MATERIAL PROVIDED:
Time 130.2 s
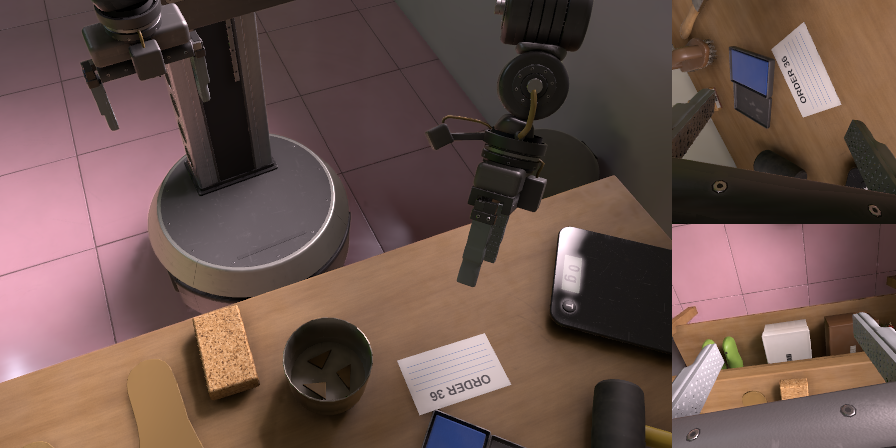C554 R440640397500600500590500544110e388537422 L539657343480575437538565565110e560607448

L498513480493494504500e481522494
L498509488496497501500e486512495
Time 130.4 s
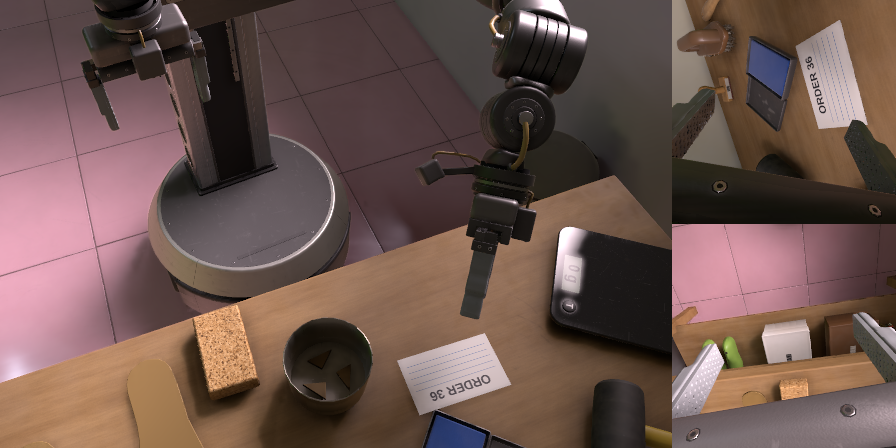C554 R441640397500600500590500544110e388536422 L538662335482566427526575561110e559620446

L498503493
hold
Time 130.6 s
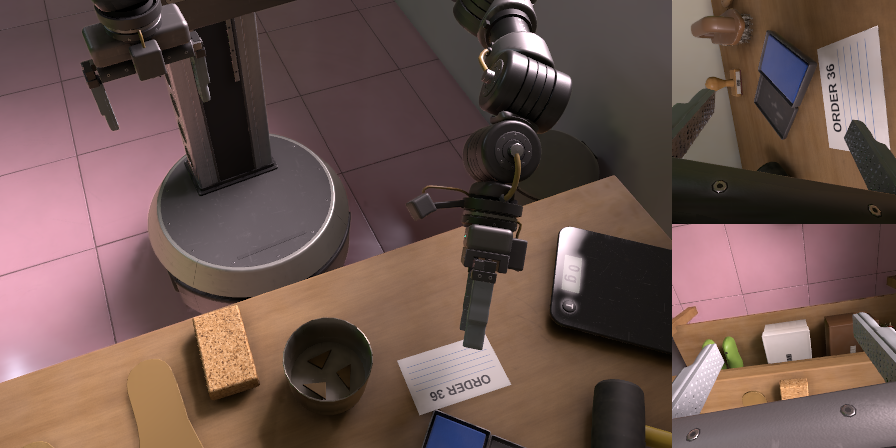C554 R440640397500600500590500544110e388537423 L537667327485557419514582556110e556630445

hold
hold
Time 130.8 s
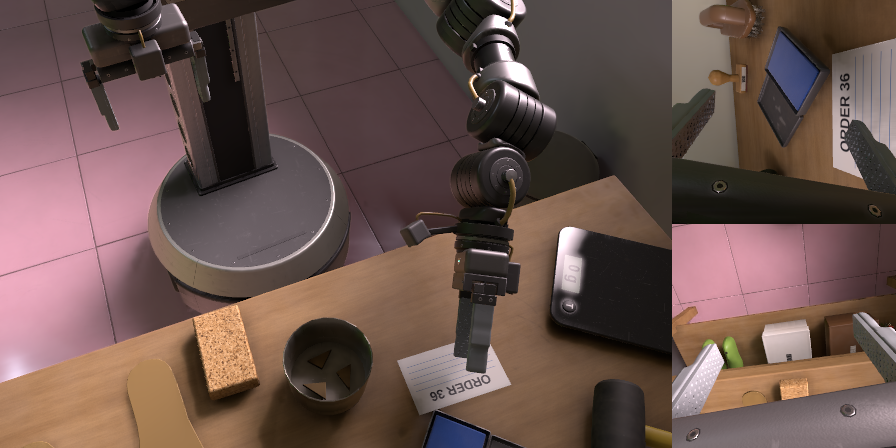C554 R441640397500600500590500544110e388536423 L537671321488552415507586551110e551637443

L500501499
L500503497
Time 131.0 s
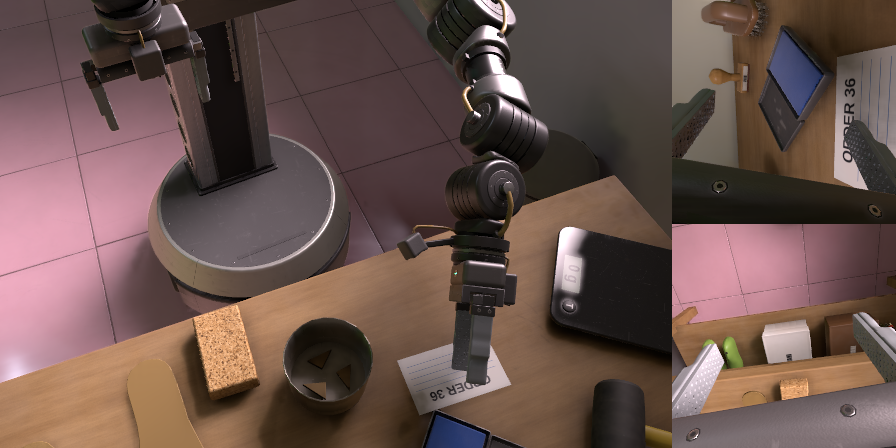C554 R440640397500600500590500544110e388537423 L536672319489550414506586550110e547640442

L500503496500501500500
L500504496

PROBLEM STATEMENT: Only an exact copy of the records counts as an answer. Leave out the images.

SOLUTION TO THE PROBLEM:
Time 130.2 s
C554 R440640397500600500590500544110e388537422 L539657343480575437538565565110e560607448

L498513480493494504500e481522494
L498509488496497501500e486512495
Time 130.4 s
C554 R441640397500600500590500544110e388536422 L538662335482566427526575561110e559620446

L498503493
hold
Time 130.6 s
C554 R440640397500600500590500544110e388537423 L537667327485557419514582556110e556630445

hold
hold
Time 130.8 s
C554 R441640397500600500590500544110e388536423 L537671321488552415507586551110e551637443

L500501499
L500503497
Time 131.0 s
C554 R440640397500600500590500544110e388537423 L536672319489550414506586550110e547640442

L500503496500501500500
L500504496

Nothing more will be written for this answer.